Technically correct, but conceptionally I don’t think it matters. The current database design decisions hint towards a solution.
But to make it more clear, I am actually not suggesting to use influxdb for the recorder, the database tech is too different. It could/should certainly be possible in the future of course, to have the recorder expanded to also use influxdb.
I’m actually suggesting (based on my assumptions and lack of current knowledge, hence the initial questions I asked) that we first re-organize the database/tables to be time-series oriented. E.g. to dumb it down, a simple table with just 3 fields. timestamp, metadata_id, value
. Secondly, and this is an important database design decision, evaluate if it makes sense to keep all sensor data in a single table, or have a table per sensor, which would reduce the columns to just two timestamp, value
. The metadata_id is now moved to the table name. The choice here is whether the dominant query is based on timestamp or metadata_id.
Let me explain (even goes a little to deep for now). If we want to query all sensors on timestamp X, having a single table where we can state ‘select * from statistics where timestamp between X-1, X+1’; In that case, its best to have single table. I can’t imagine this usecase too much however, and imagine it more likely we just want to get graphs/historical data on a single sensor (e.g. select * from metadata_id
. The other thing is still possible, but require more complex joins.
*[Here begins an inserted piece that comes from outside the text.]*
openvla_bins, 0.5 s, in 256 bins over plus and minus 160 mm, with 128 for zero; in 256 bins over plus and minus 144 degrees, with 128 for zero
But due to my ignorance, I don’t even know if this ‘cross-data query’ is currently even possible with recorder
. I fully understand btw, that the current database design is what it is due to reasons, which I was asking about in my start-post. It does influence of course which columns to put in there.
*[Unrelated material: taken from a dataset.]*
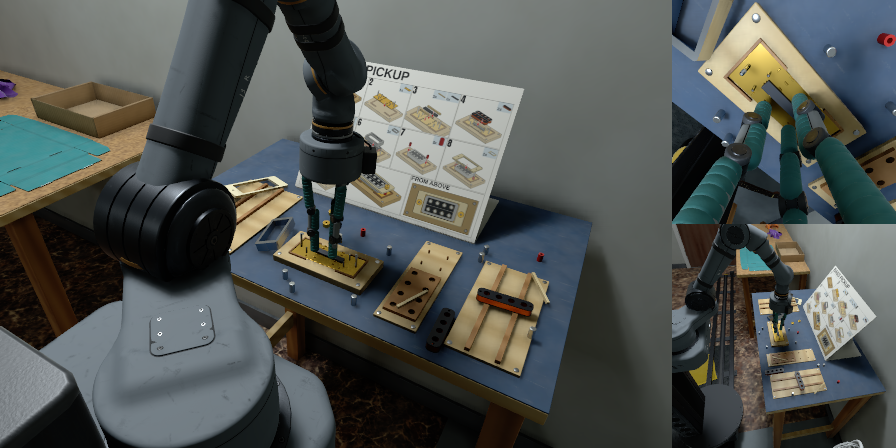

Lastly, remember that SQLite is the default DB, which makes it super easy for new users to get going. I’m pretty sure that is an important aspect here. Choosing another, less general (albeit more powerful), DB technology might create an unwanted barrier. This is probably why the third-party setup for an Influx DB would be preferred: It’s optional and for power users, because the existing setup strikes a good compromise.
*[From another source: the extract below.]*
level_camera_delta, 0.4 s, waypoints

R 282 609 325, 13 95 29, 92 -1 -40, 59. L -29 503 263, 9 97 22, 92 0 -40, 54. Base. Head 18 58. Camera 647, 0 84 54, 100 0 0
Yes/no/maybe. With that I mean, SQLite is certainly easier for newcommers. sqlite3 file.db
and get going. Use a nice gui, no extra tooling required. But also, newcommers I’d expect to use the recorder
as the interface to the database, it abstracts the database doesn’t it? Regardless, as you rightfully mentioned, if we get the database format in better shape, the database tech is still irrelevant (as you rightfully pointed out).
Now assuming our database is the 3 columns I mentioned above, with regards to database tech, I’d be proposing to add support for timescaledb. I also understand that this is something most are unaware of, so let me explain it a bit.
Timescaledb is an extension to postgresql. It works with pure ‘standard’ SQL commands. This is important, because it means that pySQLAlchemy can still be used. So what makes timescaledb differnt? Actually nothing. You use your postgresql database as normal. E.g. you can run a timescaldb enable postgresql instance as normal (without any timescaledb advantages).
The addition to recorder
would upon detecting/requesting the table would need to be converted. So what does that mean? SELECT create_hypertable('conditions', by_range('timestamp'), migrate_data => true);
After that, the table still has the same columns, the queries are still the same, but now timescaledb can do its thing.
There’s a bit more, with regards to creating indexes (if not existing) e.g. (and now I’m way over my head, but as I understood it) to have an index on a view where you have multiple data types in the same table (like we do now). But also aggregation. Timescale can do aggregation ‘behind the scenes’ automatically. And a few other things (Things like averaging uppon an new data entry).
But! These would be optimizations to the current SQLite solution! The SQLite solution shall, and will, function as normally. But, in the case of aggregation, it would need to be done manually for SQLite, Mariadb etc.